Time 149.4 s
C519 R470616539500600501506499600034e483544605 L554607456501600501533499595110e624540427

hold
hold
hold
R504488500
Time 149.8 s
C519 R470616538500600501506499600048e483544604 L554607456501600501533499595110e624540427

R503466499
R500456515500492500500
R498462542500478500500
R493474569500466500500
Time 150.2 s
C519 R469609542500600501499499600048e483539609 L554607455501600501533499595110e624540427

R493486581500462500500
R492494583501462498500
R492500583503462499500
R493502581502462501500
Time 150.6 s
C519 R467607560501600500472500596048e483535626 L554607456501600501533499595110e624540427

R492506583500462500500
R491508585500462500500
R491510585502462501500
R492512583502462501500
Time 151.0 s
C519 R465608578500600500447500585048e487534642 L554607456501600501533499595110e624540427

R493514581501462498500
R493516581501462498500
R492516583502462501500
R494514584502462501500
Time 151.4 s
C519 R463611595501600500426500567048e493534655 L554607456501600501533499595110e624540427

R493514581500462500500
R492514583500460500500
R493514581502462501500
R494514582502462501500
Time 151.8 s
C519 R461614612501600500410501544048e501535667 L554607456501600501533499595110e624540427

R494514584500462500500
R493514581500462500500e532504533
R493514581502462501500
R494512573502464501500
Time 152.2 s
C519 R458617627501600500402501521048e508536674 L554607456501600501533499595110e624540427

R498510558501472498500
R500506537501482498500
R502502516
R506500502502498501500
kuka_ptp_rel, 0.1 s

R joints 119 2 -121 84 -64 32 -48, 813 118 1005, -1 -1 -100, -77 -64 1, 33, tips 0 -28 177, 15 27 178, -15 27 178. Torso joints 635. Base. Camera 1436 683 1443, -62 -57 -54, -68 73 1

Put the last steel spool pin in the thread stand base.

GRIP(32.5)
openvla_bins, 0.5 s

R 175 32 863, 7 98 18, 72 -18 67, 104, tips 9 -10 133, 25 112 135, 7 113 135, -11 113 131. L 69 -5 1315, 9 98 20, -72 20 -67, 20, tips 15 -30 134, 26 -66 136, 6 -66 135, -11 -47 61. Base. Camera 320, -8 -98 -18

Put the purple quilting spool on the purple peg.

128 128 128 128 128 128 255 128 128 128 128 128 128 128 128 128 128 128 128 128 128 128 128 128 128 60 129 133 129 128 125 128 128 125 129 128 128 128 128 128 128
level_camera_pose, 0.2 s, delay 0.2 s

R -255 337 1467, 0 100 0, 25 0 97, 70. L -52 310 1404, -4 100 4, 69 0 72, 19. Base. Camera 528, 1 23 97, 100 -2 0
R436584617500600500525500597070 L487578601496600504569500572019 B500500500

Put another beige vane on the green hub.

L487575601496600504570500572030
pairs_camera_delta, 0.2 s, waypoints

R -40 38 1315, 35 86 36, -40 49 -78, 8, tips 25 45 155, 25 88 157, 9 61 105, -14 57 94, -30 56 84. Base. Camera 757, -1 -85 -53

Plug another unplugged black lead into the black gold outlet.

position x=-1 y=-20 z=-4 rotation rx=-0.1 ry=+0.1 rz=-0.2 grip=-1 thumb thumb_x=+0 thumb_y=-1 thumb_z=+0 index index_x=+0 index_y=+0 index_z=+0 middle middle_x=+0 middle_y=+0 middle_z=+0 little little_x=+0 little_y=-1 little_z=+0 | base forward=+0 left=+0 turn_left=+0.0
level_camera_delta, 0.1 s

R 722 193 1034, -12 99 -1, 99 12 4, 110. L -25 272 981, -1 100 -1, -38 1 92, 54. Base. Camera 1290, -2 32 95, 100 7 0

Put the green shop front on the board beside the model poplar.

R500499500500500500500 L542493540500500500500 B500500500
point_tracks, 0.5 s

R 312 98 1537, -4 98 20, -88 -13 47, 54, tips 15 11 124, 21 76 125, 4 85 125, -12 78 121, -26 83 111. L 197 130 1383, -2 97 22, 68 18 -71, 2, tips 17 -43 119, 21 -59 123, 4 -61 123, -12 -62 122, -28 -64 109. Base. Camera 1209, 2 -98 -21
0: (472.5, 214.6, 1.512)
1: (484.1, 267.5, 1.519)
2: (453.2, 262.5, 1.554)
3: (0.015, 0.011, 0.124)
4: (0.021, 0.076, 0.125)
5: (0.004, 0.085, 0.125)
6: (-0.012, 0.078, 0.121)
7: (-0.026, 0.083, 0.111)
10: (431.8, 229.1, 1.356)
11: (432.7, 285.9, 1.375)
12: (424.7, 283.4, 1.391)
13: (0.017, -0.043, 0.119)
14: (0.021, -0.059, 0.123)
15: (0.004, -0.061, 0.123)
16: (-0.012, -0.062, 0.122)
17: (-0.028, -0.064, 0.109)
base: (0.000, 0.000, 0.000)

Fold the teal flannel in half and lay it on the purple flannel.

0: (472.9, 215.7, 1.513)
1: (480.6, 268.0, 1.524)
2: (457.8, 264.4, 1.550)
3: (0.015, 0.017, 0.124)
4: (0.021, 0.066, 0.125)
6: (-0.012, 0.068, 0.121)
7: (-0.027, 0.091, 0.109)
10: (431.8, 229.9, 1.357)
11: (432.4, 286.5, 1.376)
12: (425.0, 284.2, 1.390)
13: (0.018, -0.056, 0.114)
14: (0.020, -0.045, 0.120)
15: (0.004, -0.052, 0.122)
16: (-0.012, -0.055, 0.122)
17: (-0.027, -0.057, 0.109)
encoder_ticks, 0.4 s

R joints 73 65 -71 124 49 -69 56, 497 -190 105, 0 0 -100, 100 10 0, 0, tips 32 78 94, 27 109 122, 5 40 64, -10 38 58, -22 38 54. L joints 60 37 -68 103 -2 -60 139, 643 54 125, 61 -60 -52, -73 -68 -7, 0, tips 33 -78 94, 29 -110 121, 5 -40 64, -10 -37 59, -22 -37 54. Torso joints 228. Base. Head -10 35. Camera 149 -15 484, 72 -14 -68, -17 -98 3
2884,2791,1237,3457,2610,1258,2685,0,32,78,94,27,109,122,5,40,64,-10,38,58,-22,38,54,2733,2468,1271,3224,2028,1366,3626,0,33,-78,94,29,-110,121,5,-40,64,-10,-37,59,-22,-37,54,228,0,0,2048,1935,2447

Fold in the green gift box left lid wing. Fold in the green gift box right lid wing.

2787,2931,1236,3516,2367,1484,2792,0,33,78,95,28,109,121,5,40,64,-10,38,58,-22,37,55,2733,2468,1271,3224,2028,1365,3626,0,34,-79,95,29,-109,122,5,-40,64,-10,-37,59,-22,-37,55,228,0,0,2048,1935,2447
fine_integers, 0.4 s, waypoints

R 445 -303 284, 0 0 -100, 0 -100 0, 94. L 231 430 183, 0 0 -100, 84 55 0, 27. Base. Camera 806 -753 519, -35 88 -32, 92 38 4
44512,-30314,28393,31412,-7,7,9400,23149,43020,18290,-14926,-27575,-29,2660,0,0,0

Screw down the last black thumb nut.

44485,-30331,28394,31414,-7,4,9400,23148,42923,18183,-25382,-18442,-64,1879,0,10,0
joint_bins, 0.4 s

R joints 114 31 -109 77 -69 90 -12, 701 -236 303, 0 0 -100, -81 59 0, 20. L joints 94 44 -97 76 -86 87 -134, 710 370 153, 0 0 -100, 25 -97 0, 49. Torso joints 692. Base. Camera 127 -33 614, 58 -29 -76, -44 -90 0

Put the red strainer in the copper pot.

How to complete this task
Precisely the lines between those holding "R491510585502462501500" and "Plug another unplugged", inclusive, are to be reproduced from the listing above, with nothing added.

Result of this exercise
R491510585502462501500
R492512583502462501500
Time 151.0 s
C519 R465608578500600500447500585048e487534642 L554607456501600501533499595110e624540427

R493514581501462498500
R493516581501462498500
R492516583502462501500
R494514584502462501500
Time 151.4 s
C519 R463611595501600500426500567048e493534655 L554607456501600501533499595110e624540427

R493514581500462500500
R492514583500460500500
R493514581502462501500
R494514582502462501500
Time 151.8 s
C519 R461614612501600500410501544048e501535667 L554607456501600501533499595110e624540427

R494514584500462500500
R493514581500462500500e532504533
R493514581502462501500
R494512573502464501500
Time 152.2 s
C519 R458617627501600500402501521048e508536674 L554607456501600501533499595110e624540427

R498510558501472498500
R500506537501482498500
R502502516
R506500502502498501500
kuka_ptp_rel, 0.1 s

R joints 119 2 -121 84 -64 32 -48, 813 118 1005, -1 -1 -100, -77 -64 1, 33, tips 0 -28 177, 15 27 178, -15 27 178. Torso joints 635. Base. Camera 1436 683 1443, -62 -57 -54, -68 73 1

Put the last steel spool pin in the thread stand base.

GRIP(32.5)
openvla_bins, 0.5 s

R 175 32 863, 7 98 18, 72 -18 67, 104, tips 9 -10 133, 25 112 135, 7 113 135, -11 113 131. L 69 -5 1315, 9 98 20, -72 20 -67, 20, tips 15 -30 134, 26 -66 136, 6 -66 135, -11 -47 61. Base. Camera 320, -8 -98 -18

Put the purple quilting spool on the purple peg.

128 128 128 128 128 128 255 128 128 128 128 128 128 128 128 128 128 128 128 128 128 128 128 128 128 60 129 133 129 128 125 128 128 125 129 128 128 128 128 128 128
level_camera_pose, 0.2 s, delay 0.2 s

R -255 337 1467, 0 100 0, 25 0 97, 70. L -52 310 1404, -4 100 4, 69 0 72, 19. Base. Camera 528, 1 23 97, 100 -2 0
R436584617500600500525500597070 L487578601496600504569500572019 B500500500

Put another beige vane on the green hub.

L487575601496600504570500572030
pairs_camera_delta, 0.2 s, waypoints

R -40 38 1315, 35 86 36, -40 49 -78, 8, tips 25 45 155, 25 88 157, 9 61 105, -14 57 94, -30 56 84. Base. Camera 757, -1 -85 -53

Plug another unplugged black lead into the black gold outlet.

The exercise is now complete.